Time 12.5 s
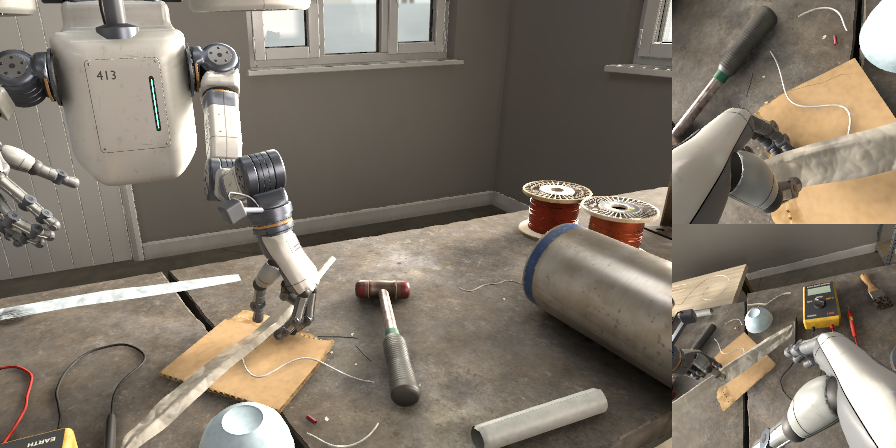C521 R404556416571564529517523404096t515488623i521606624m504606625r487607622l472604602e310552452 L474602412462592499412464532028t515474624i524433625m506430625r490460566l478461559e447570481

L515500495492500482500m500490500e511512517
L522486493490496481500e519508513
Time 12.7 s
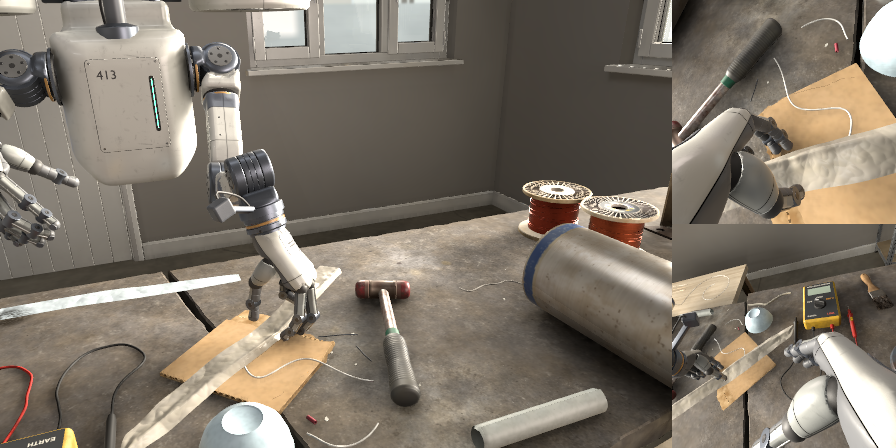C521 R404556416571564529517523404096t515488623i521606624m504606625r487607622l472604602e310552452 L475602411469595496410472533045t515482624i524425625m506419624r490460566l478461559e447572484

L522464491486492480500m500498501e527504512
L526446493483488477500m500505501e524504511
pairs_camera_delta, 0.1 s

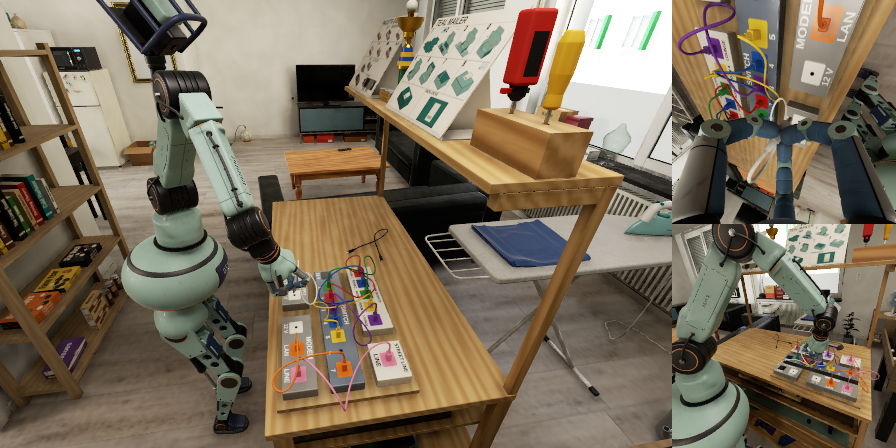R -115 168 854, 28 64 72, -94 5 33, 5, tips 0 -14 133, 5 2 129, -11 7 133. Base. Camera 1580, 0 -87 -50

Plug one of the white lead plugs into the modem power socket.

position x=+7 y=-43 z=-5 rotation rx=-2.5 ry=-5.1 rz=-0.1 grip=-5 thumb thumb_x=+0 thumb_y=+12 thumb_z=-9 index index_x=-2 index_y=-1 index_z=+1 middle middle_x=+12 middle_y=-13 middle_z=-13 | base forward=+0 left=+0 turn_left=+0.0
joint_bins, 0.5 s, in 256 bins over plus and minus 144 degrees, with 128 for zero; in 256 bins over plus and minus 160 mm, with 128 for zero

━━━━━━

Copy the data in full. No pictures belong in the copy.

Time 12.5 s
C521 R404556416571564529517523404096t515488623i521606624m504606625r487607622l472604602e310552452 L474602412462592499412464532028t515474624i524433625m506430625r490460566l478461559e447570481

L515500495492500482500m500490500e511512517
L522486493490496481500e519508513
Time 12.7 s
C521 R404556416571564529517523404096t515488623i521606624m504606625r487607622l472604602e310552452 L475602411469595496410472533045t515482624i524425625m506419624r490460566l478461559e447572484

L522464491486492480500m500498501e527504512
L526446493483488477500m500505501e524504511
pairs_camera_delta, 0.1 s

R -115 168 854, 28 64 72, -94 5 33, 5, tips 0 -14 133, 5 2 129, -11 7 133. Base. Camera 1580, 0 -87 -50

Plug one of the white lead plugs into the modem power socket.

position x=+7 y=-43 z=-5 rotation rx=-2.5 ry=-5.1 rz=-0.1 grip=-5 thumb thumb_x=+0 thumb_y=+12 thumb_z=-9 index index_x=-2 index_y=-1 index_z=+1 middle middle_x=+12 middle_y=-13 middle_z=-13 | base forward=+0 left=+0 turn_left=+0.0
joint_bins, 0.5 s, in 256 bins over plus and minus 144 degrees, with 128 for zero; in 256 bins over plus and minus 160 mm, with 128 for zero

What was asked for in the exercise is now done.